Richard Hardinge (c. 1593 – 24 August 1658) was Groom to the Bedchamber to the then Prince of Wales (later King Charles II of England).

==Background==
Richard Hardinge was born at Pewsey, Wiltshire. He was the son of John Hardinge of Pewsey and Salisbury and Honora Estcourt. Honora was the daughter of Giles Estcourt, Member of Parliament for Salisbury and Recorder for the town of Poole.

==Education==
Hardinge matriculated at St Edmund Hall, Oxford University on 20 October 1609, but left two years later without a degree. In 1611 he was admitted to Lincoln's Inn.

==Parliamentary career==
In 1640 he represented Great Bedwyn in the Short Parliament and the Long Parliament.

==English Civil War==
In August 1644 Hardinge was the bearer of King Charles II's (whilst Prince of Wales) message to the Parliamentarian General and Lord Beauchamp. Essex refused to make peace with the King and therefore the mission did not succeed. He was a friend of Essex.

==Further service in Royal Household==
Hardinge accompanied the Prince to Jersey and France and back to England. He spent eight years in exile.

==Death==
He is thought to have died at Bruges and is buried at Loosdiijnen.
There is a portrait of Richard still existing and is in the possession of the current Earl of Clarendon, a direct descendant of Edward Hyde, the 1st Earl of Clarendon. The portrait was painted by Cornelius Jansen of the Flemish school c. 1640.
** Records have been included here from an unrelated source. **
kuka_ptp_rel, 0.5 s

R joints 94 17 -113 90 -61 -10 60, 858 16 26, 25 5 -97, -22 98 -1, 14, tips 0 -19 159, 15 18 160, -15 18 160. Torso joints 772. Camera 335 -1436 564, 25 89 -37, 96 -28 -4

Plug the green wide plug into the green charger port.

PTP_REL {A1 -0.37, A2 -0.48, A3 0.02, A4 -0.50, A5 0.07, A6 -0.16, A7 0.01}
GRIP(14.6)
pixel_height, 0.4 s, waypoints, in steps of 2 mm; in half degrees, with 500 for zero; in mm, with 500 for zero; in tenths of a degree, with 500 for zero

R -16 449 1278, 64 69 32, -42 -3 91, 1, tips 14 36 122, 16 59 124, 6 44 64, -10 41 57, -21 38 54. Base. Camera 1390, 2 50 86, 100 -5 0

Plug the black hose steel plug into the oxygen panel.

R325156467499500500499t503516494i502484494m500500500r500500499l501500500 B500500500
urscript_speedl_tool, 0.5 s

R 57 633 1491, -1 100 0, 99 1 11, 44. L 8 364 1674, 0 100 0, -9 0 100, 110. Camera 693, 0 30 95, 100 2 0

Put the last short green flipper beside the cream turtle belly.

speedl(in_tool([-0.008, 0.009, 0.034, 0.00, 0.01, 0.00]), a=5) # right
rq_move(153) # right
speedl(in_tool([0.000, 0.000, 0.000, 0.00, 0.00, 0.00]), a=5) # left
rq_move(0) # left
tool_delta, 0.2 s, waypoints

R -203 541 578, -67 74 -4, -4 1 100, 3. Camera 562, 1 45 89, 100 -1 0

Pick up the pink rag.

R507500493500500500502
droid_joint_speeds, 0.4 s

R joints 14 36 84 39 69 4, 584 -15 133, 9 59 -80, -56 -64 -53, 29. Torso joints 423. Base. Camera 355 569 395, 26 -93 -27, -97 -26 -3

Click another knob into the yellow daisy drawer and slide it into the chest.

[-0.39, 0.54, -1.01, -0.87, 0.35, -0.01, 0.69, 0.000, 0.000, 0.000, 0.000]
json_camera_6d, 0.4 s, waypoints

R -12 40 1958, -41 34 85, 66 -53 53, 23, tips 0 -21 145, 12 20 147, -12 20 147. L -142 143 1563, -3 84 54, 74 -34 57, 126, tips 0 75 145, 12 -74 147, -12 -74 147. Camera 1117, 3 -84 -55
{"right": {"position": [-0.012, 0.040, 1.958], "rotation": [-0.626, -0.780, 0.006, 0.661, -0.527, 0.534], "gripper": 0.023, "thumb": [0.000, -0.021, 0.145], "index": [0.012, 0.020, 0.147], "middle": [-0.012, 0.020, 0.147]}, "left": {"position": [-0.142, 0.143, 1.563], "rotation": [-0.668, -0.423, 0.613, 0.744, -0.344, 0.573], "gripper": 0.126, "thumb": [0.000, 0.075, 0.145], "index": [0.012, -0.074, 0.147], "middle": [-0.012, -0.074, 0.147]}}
It was once part of the collection belonging to the 1st Earl at his seat, Clarendon Park, Oxfordshire. He left the collection to his son Henry, the 3rd Earl, who in turn left it to his sister, the Duchess of Queensbury. She took it to Amesbury Park, Wilts., and on her death in 1777, left it to her husband. Later the 4th Duke of Queensbury removed it to Richmond where it was seen by Horace Walpole. Upon the 4th Duke's death, the collection was taken to Bothwell Castle, Scotland and it remained there until the 7th Duke sold some back to the 4th Earl of Clarendon, in whose family it has remained ever since.